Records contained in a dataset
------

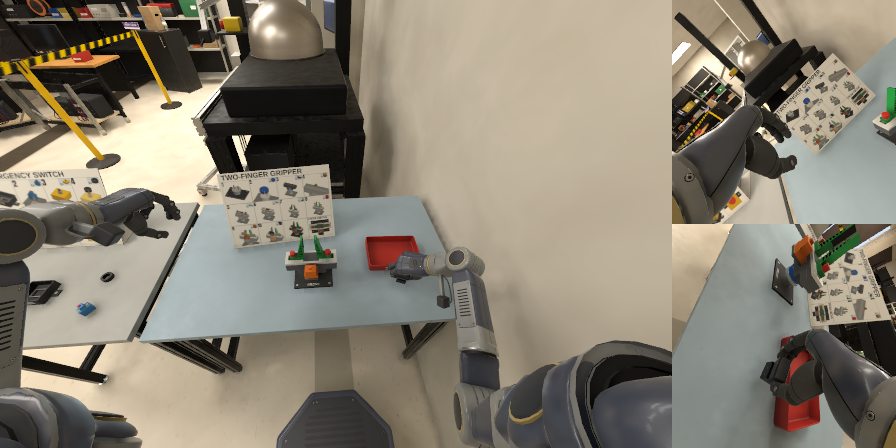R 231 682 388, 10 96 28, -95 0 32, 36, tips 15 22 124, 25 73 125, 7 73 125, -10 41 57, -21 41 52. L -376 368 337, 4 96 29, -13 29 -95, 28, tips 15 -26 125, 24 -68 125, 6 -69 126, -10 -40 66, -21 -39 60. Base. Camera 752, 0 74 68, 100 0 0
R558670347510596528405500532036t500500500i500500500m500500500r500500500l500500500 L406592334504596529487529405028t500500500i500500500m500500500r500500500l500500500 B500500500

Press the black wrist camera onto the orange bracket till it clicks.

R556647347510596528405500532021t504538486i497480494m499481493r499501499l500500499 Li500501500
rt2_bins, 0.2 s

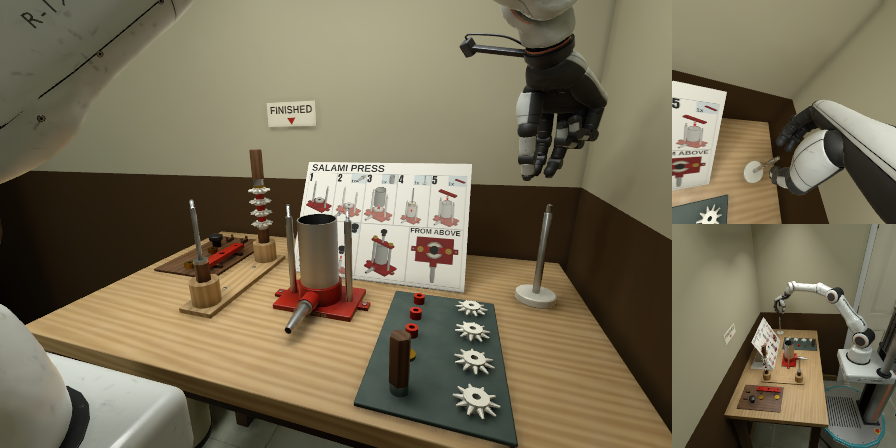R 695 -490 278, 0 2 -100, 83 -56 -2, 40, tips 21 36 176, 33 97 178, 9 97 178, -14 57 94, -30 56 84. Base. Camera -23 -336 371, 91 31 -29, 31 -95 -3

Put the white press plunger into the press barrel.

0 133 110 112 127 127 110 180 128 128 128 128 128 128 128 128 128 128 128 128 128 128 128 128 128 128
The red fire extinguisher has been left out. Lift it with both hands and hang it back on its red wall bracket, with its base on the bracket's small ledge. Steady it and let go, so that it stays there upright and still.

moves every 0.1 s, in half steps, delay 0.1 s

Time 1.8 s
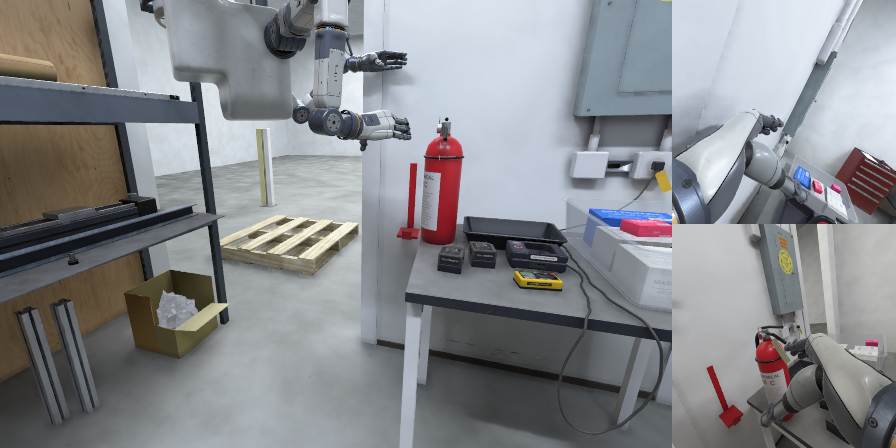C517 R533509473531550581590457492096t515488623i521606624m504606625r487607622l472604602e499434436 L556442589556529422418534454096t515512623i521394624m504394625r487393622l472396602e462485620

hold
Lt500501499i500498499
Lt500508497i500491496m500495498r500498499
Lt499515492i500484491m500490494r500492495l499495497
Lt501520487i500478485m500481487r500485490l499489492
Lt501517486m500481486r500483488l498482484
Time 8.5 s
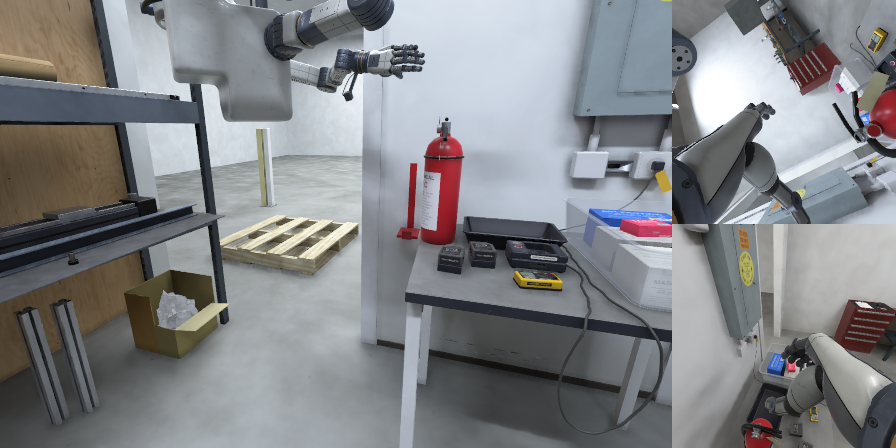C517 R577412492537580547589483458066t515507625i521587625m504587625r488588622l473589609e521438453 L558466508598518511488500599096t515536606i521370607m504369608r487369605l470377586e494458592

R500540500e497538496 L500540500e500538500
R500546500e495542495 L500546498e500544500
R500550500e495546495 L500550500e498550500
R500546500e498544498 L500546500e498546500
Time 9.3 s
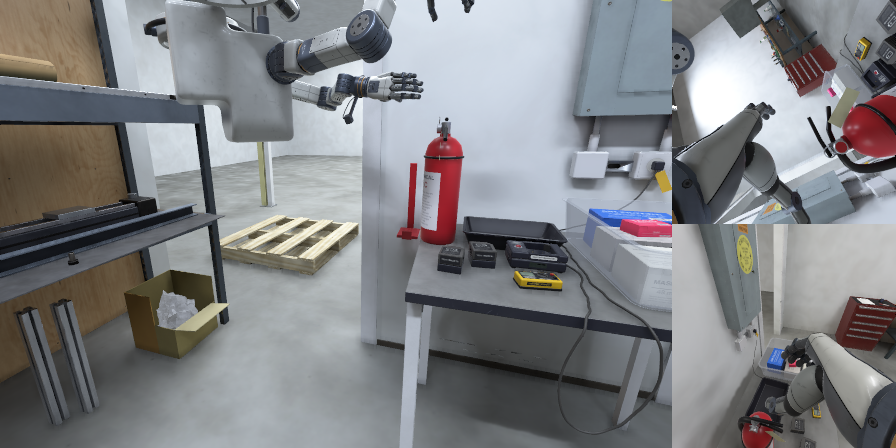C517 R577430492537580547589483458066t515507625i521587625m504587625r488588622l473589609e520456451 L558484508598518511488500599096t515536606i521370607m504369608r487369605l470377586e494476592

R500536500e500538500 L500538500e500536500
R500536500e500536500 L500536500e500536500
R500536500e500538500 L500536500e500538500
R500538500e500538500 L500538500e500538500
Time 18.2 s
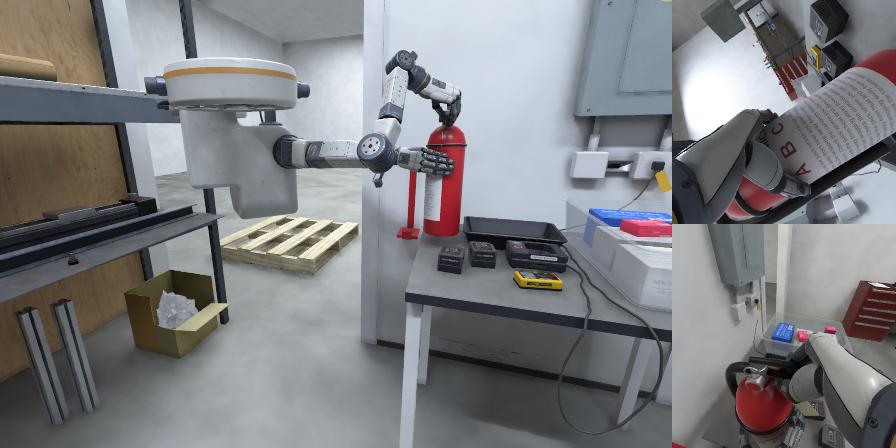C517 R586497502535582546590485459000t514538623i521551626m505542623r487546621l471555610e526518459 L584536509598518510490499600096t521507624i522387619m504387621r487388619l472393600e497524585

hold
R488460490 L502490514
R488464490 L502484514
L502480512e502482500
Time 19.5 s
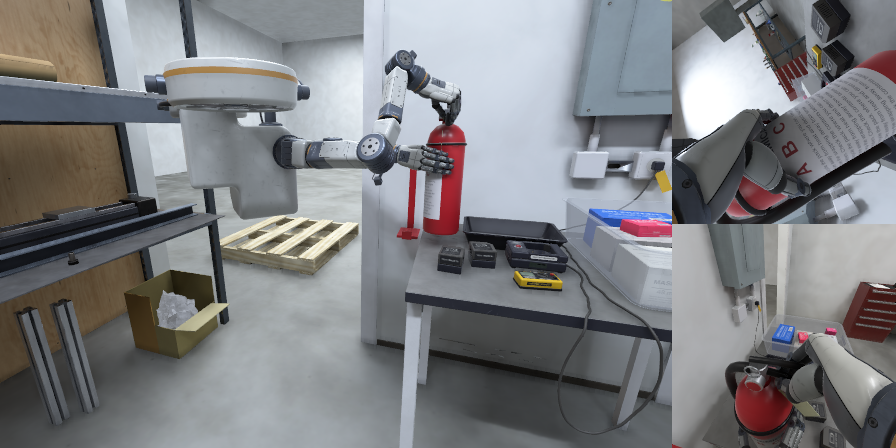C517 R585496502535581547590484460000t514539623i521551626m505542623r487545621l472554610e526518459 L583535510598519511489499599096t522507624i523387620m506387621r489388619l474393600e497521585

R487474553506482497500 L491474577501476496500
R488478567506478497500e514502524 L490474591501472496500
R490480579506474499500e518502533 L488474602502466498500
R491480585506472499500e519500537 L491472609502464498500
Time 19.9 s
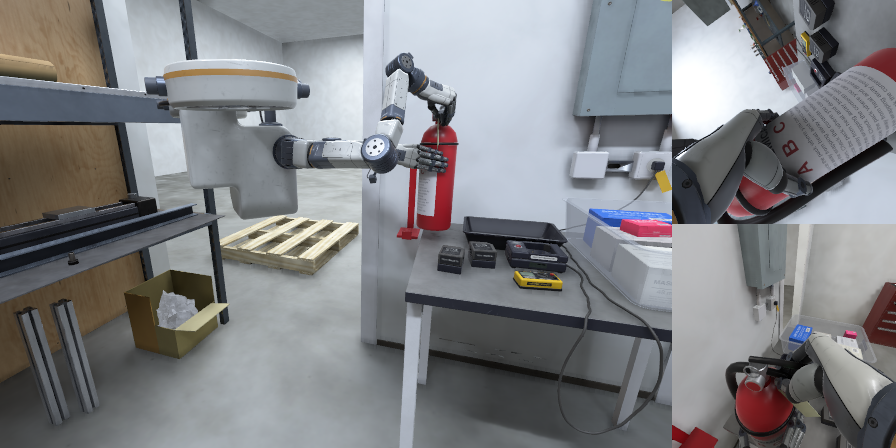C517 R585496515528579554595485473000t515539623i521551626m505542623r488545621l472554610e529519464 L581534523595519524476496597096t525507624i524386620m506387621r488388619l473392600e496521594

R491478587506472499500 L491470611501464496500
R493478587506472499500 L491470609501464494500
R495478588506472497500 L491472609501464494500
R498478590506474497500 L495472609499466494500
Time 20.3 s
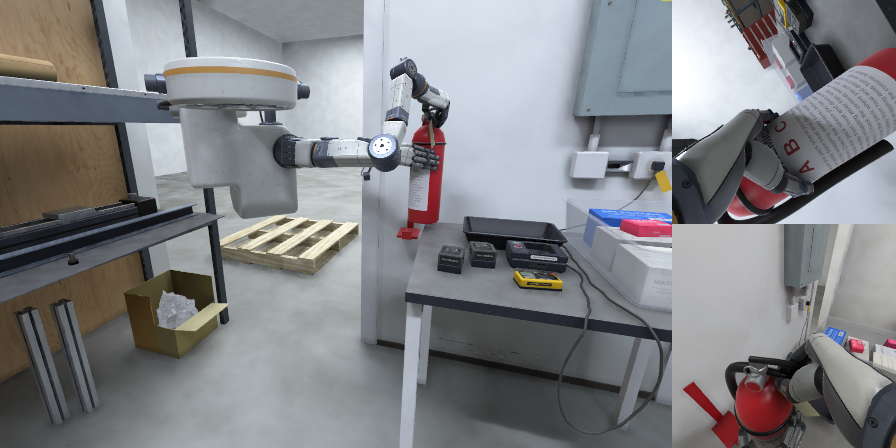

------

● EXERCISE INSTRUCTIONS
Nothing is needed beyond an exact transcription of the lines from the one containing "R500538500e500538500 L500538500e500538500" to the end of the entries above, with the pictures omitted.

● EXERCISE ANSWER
R500538500e500538500 L500538500e500538500
Time 18.2 s
C517 R586497502535582546590485459000t514538623i521551626m505542623r487546621l471555610e526518459 L584536509598518510490499600096t521507624i522387619m504387621r487388619l472393600e497524585

hold
R488460490 L502490514
R488464490 L502484514
L502480512e502482500
Time 19.5 s
C517 R585496502535581547590484460000t514539623i521551626m505542623r487545621l472554610e526518459 L583535510598519511489499599096t522507624i523387620m506387621r489388619l474393600e497521585

R487474553506482497500 L491474577501476496500
R488478567506478497500e514502524 L490474591501472496500
R490480579506474499500e518502533 L488474602502466498500
R491480585506472499500e519500537 L491472609502464498500
Time 19.9 s
C517 R585496515528579554595485473000t515539623i521551626m505542623r488545621l472554610e529519464 L581534523595519524476496597096t525507624i524386620m506387621r488388619l473392600e496521594

R491478587506472499500 L491470611501464496500
R493478587506472499500 L491470609501464494500
R495478588506472497500 L491472609501464494500
R498478590506474497500 L495472609499466494500
Time 20.3 s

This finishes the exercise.